The selling stockholders may, from time to time, pledge or grant a security interest in some or all of the shares of common stock owned by them and, if they default in the performance of their secured obligations, the pledgees or secured parties may offer and sell the shares of common stock, from time to time, under this prospectus, or under an amendment to this prospectus under Rule 424(b)(3) or other applicable provision of the Securities Act amending the list of selling stockholders to include the pledgee, transferee or other successors in interest as selling stockholders under this prospectus. The selling stockholders also may transfer the shares of common stock in other circumstances, in which case the transferees, pledgees or other successors in interest will be the selling beneficial owners for purposes of this prospectus.

 

In connection with the sale of our common stock or interests therein, the selling stockholders may enter into hedging transactions with broker-dealers or other financial institutions, which may in turn engage in short sales of the common stock in the course of hedging the positions they assume. The selling stockholders may also sell shares of our common stock short and deliver these securities to close out their short positions, or loan or pledge the common stock to broker-dealers that in turn may sell these securities. The selling stockholders may also enter into option or other transactions with broker-dealers or other financial institutions or the creation of one or more derivative securities which require the delivery to such broker-dealer or other financial institution of shares offered by this prospectus, which shares such broker-dealer or other financial institution may resell pursuant to this prospectus (as supplemented or amended to reflect such transaction).

 

The aggregate proceeds to the selling stockholders from the sale of the common stock offered by them will be the purchase price of the common stock less discounts or commissions, if any. Each of the selling stockholders reserves the right to accept and, together with their agents from time to time, to reject, in whole or in part, any proposed purchase of common stock to be made directly or through agents.

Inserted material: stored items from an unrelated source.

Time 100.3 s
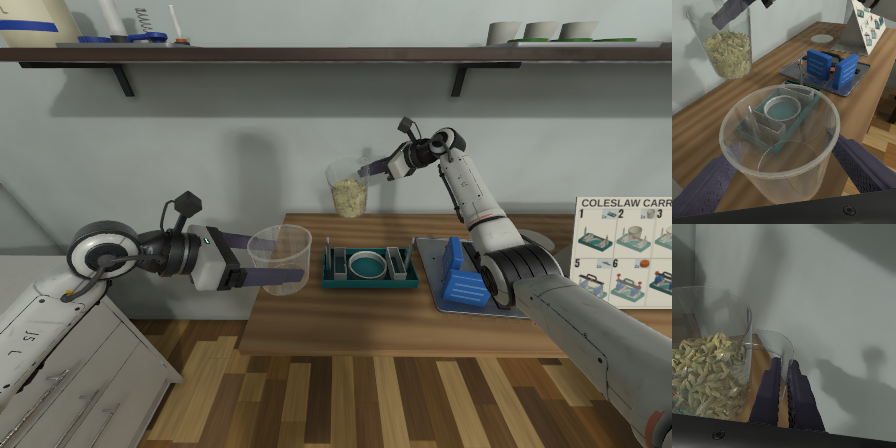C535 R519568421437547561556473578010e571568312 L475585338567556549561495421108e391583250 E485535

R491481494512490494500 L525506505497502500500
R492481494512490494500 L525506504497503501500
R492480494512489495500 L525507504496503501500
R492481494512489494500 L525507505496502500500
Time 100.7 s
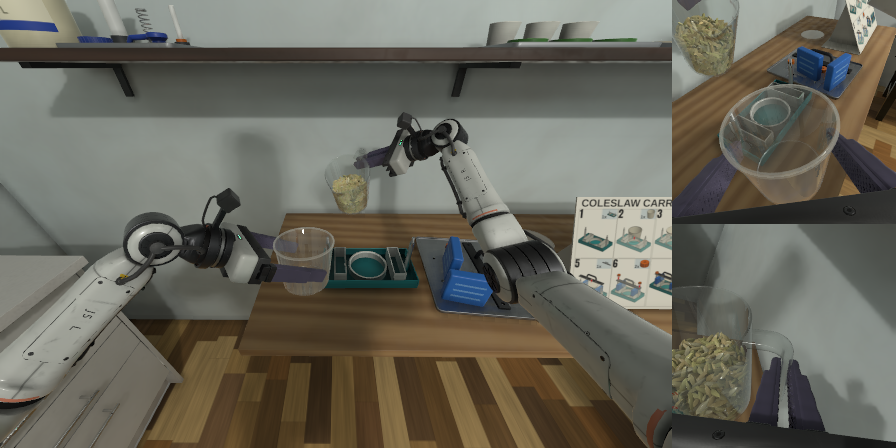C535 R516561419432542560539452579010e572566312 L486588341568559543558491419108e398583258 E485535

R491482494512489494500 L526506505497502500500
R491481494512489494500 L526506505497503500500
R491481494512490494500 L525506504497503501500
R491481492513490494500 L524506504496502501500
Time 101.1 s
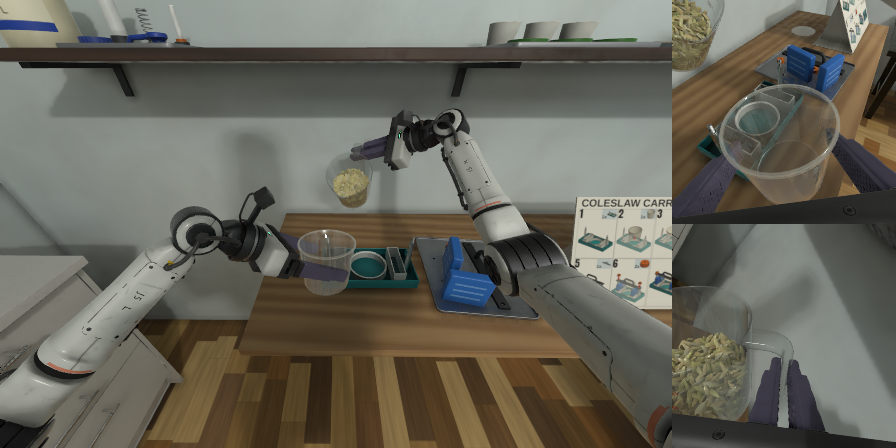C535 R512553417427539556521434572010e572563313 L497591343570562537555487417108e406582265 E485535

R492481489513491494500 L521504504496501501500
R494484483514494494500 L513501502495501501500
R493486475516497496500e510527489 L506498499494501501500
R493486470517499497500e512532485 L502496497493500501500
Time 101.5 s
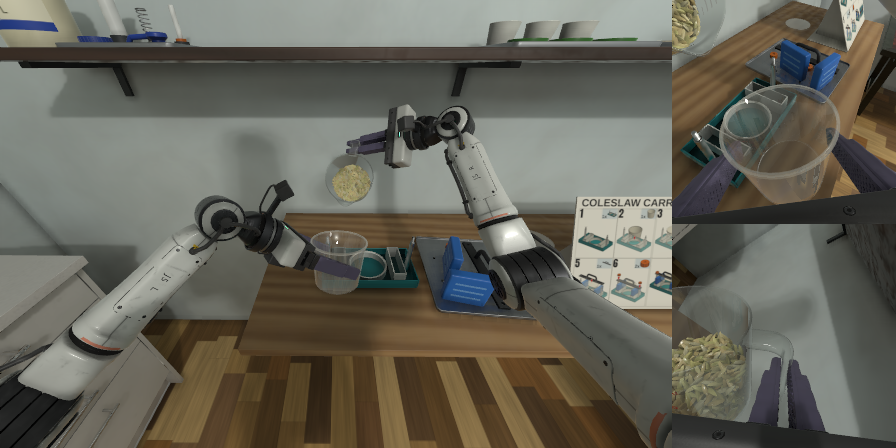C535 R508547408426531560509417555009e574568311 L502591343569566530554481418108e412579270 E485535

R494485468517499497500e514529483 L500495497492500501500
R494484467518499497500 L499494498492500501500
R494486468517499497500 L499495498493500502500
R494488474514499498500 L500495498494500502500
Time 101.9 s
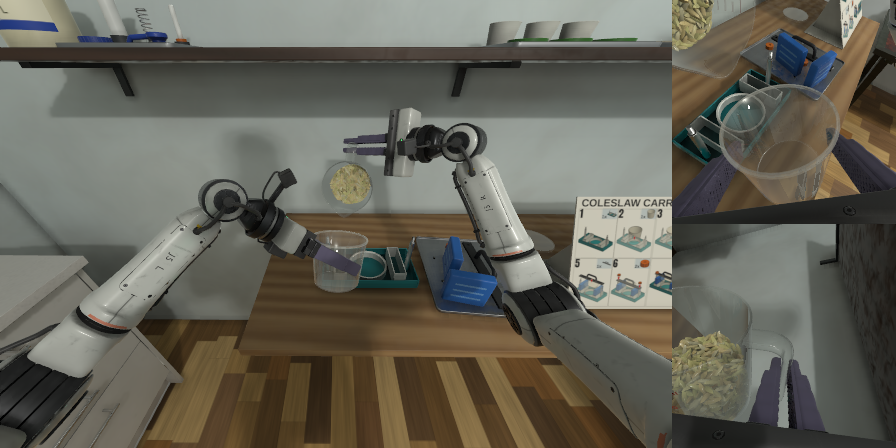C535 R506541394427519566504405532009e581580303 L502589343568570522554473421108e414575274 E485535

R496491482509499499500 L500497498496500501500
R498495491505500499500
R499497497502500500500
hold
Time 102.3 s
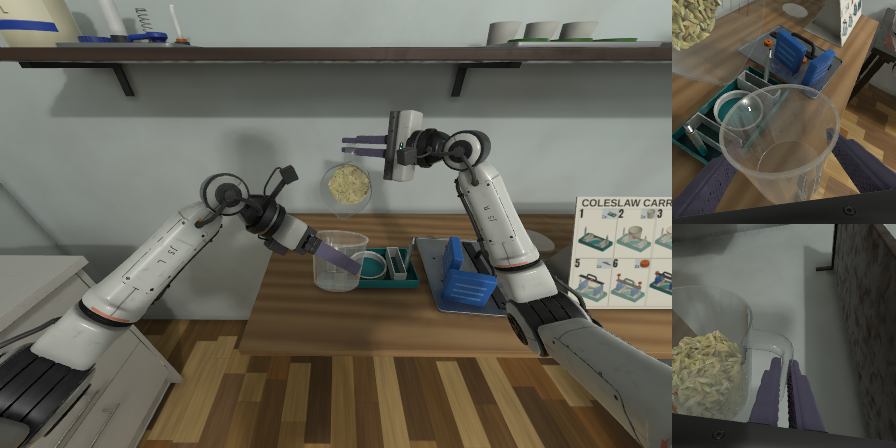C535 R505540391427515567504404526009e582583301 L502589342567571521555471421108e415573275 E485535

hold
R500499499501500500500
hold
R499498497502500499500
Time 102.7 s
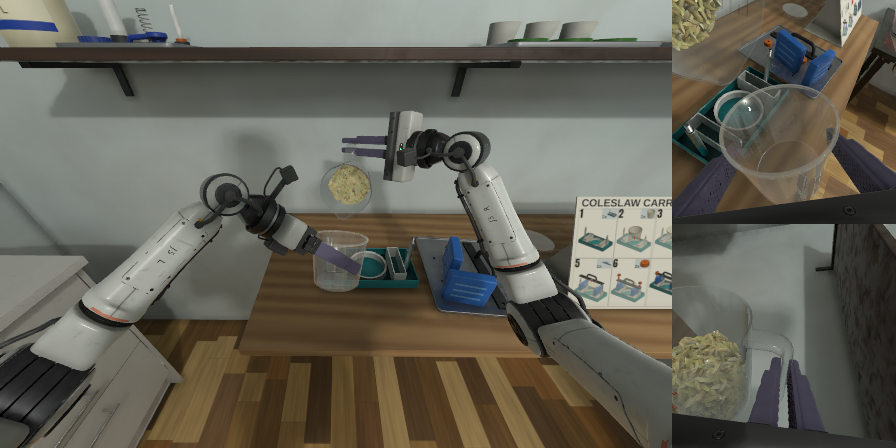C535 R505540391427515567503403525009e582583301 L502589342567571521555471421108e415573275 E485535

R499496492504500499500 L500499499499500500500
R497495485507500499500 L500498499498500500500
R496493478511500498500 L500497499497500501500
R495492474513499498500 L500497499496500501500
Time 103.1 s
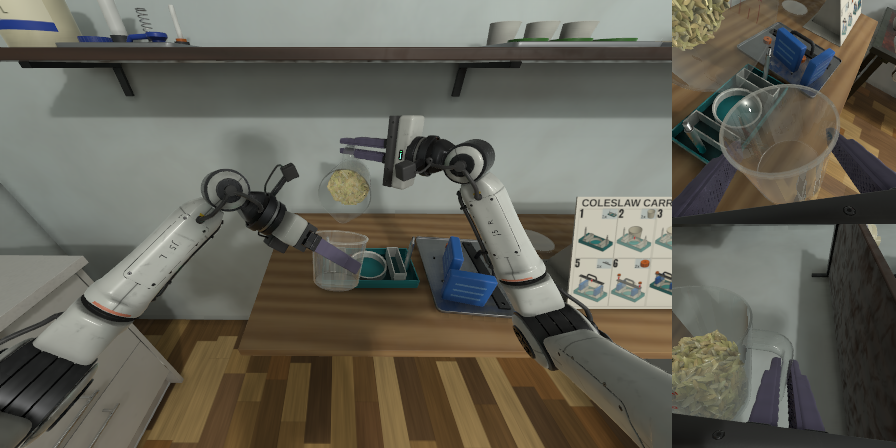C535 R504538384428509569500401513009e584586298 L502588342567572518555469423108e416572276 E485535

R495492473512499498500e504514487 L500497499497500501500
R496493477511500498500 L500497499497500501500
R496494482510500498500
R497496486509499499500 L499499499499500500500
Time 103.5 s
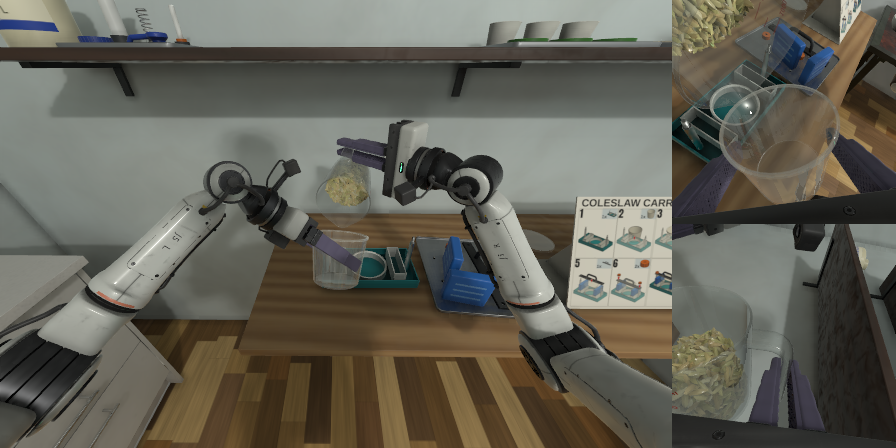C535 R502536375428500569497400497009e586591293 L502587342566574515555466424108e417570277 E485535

We will not receive any of the proceeds from this offering.

 

The selling stockholders also may resell all or a portion of the shares in open market transactions in reliance upon Rule 144 under the Securities Act of 1933, provided that they meet the criteria and conform to the requirements of that rule.

 

The selling stockholders and any underwriters, broker-dealers or agents that participate in the sale of the common stock or interests therein may be “underwriters” within the meaning of Section 2(11) of the Securities Act. Any discounts, commissions, concessions or profit they earn on any resale of the shares may be underwriting discounts and commissions under the Securities Act. Selling stockholders who are “underwriters” within the meaning of Section 2(11) of the Securities Act will be subject to the prospectus delivery requirements of the Securities Act.

 

To the extent required, the shares of our common stock to be sold, the names of the selling stockholders, the respective purchase prices and public offering prices, the names of any agents, dealer or underwriter, any applicable commissions or discounts with respect to a particular offer will be set forth in an accompanying prospectus supplement or, if appropriate, a post-effective amendment to the registration statement that includes this prospectus.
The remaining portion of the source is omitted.